Portugal Growth has 100 million to capitalise small and medium sized businesses

It’s a new fund created to capitalise small and medium sized businesses in the context of the ongoing pandemic.

‘Portugal Growth’ has 100 million euros at its disposal but will be able to mobilise up to 300 million in private and public investment.

It is what is being described as “an investment partnership between the Development Finance Institution (DFI) and the European Investment Fund (EIF)”.

Said a joint statement from both parties, the programme will use a combination of environmental, social and corporate governance (ESG) criteria “to select and monitor up to five funds run by private equity and capital growth teams from Portugal”.

These funds are expected to invest in around 40 small and medium sized ventures.

It’s a priority measure, said the two entities, “and urgent to support the training and capitalisation of Portuguese companies”.

Money will be directed to projects of internationalisation, digital transformation and business innovation.

The statement added that the DFI and EIF have received “multiple manifestations of interest from venture capital management companies”, so the first investment operation should be quick to sort.

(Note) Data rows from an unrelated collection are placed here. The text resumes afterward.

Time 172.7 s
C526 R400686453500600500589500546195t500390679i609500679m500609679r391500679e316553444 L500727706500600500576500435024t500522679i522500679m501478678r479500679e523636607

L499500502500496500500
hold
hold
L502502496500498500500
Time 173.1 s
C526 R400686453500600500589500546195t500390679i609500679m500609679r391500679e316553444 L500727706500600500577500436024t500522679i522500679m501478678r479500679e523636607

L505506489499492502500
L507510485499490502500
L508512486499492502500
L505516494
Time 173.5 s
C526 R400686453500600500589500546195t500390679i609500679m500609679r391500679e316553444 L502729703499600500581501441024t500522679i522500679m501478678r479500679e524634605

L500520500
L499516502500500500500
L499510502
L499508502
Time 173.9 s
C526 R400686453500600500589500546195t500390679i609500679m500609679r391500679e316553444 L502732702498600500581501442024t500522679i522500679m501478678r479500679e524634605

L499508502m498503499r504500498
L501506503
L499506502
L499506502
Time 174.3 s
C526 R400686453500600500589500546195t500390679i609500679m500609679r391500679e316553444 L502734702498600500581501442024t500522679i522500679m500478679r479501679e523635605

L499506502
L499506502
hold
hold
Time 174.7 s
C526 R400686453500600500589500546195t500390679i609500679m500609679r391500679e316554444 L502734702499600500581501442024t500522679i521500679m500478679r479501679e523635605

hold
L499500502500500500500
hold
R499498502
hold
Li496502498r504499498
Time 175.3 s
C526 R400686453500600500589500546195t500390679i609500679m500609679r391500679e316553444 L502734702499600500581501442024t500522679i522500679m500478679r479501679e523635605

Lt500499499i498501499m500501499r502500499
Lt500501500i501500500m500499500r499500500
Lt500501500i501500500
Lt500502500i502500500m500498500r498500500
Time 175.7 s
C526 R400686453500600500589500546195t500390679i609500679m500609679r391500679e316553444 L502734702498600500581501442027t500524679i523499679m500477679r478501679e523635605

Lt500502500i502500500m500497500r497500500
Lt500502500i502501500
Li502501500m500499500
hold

Cited in the same statement, economy minister Pedro Siza Vieira said the programme was extremely important in the context of the ‘sanitary crisis’ caused by Covid-19.

Secretary of State for Internationalisation Eurico Brilhante Dias has referred to the weaknesses the crisis has thrown up in terms of “geographical dispersal of global supply chains”, saying he hopes programmes like Portugal Growth offer new opportunities for relocating these chains, particularly in strategic sectors.

This need to rethink ‘supply chains’ is fast becoming the government mantra.